Э р ж и. У Чиллы были тяжелые внутренние повреждения. Ее не раз пришлось оперировать.

Ю л и к а. Просто чудо, что ей вообще удалось выкарабкаться и встать на ноги, мы поражались ее жизнестойкости. Да и после того несчастного случая Чилла осталась красивой и неотразимо обаятельной женщиной, а ведь ей, вероятно, было за сорок… Знаете, кто на нее похож? Эва, Эва Шерман. Тот же тип красоты, одинаковый склад характера и та же страстность.

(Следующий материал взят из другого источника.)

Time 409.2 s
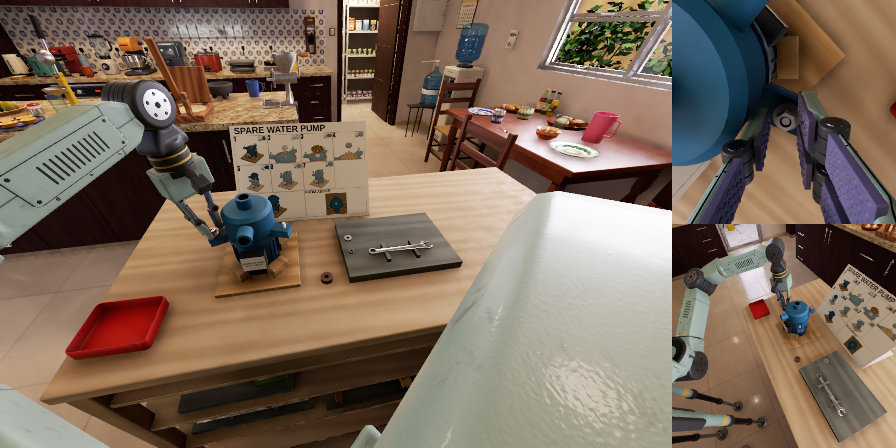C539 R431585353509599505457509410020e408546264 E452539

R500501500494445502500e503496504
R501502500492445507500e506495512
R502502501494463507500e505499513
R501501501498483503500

И м р е. Обождите, обождите минуту! О каких это сложных любовных переживаниях вы тут говорили?

Э р ж и. Кто говорил? Я?

И м р е. Юлика.

Ю л и к а. Не понимаю, какие переживания?

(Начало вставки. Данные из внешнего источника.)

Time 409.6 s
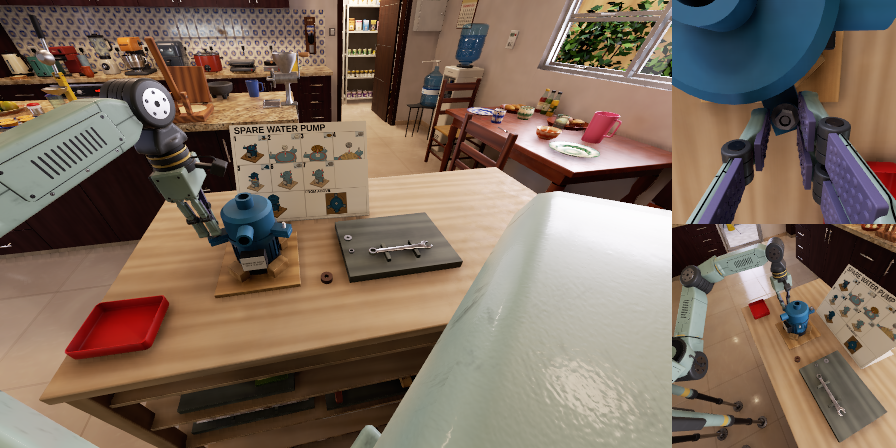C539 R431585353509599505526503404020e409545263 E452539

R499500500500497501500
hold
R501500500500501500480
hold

И м р е. Те, что были у моей матери, какие же еще!

Ю л и к а. Ничего подобного я не говорила.

И м р е (раздраженно). Ну как же не говорила, — минутой раньше.

Ю л и к а. Наверное, ты неправильно понял.

И м р е. Не валяй дурака! Я абсолютно все понял.

Ю л и к а (растерянно). Я, право, не знаю…

И м р е. Стоит ли спорить? Ведь каждое слово зафиксировано на ленте. Давайте прокрутим запись!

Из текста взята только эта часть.